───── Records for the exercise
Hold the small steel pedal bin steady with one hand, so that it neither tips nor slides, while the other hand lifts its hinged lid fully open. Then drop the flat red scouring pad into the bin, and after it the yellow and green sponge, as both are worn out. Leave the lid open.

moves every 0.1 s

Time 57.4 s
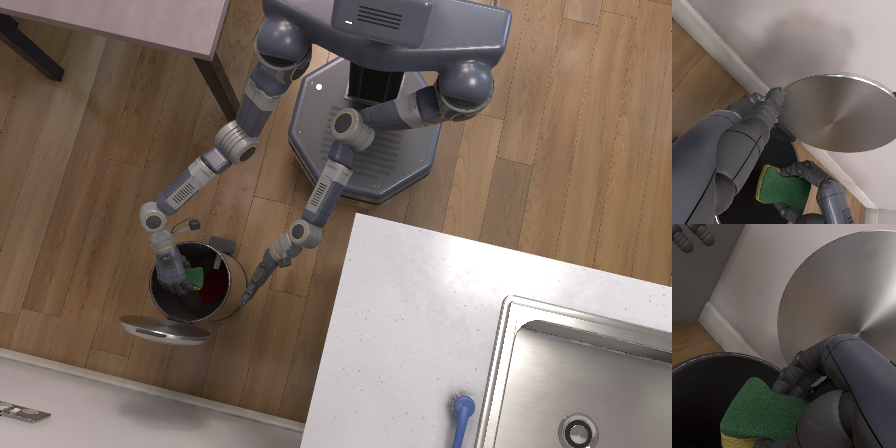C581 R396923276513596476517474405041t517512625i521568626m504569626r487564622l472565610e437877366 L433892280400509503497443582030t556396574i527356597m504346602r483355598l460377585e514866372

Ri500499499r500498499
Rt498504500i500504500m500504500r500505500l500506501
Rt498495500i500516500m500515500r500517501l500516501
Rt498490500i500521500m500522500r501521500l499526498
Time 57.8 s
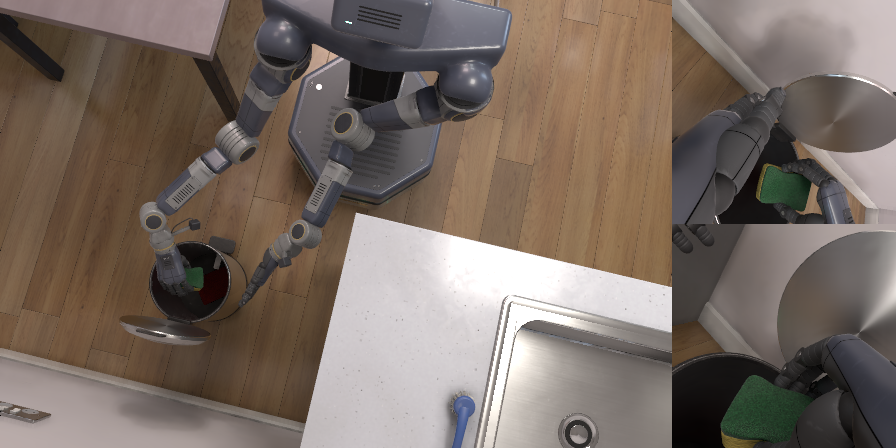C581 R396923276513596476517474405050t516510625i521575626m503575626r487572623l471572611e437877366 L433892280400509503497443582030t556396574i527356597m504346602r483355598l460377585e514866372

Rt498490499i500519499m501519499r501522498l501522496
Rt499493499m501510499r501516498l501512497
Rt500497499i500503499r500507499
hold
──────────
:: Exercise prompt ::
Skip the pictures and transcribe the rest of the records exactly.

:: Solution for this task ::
Hold the small steel pedal bin steady with one hand, so that it neither tips nor slides, while the other hand lifts its hinged lid fully open. Then drop the flat red scouring pad into the bin, and after it the yellow and green sponge, as both are worn out. Leave the lid open.

moves every 0.1 s

Time 57.4 s
C581 R396923276513596476517474405041t517512625i521568626m504569626r487564622l472565610e437877366 L433892280400509503497443582030t556396574i527356597m504346602r483355598l460377585e514866372

Ri500499499r500498499
Rt498504500i500504500m500504500r500505500l500506501
Rt498495500i500516500m500515500r500517501l500516501
Rt498490500i500521500m500522500r501521500l499526498
Time 57.8 s
C581 R396923276513596476517474405050t516510625i521575626m503575626r487572623l471572611e437877366 L433892280400509503497443582030t556396574i527356597m504346602r483355598l460377585e514866372

Rt498490499i500519499m501519499r501522498l501522496
Rt499493499m501510499r501516498l501512497
Rt500497499i500503499r500507499
hold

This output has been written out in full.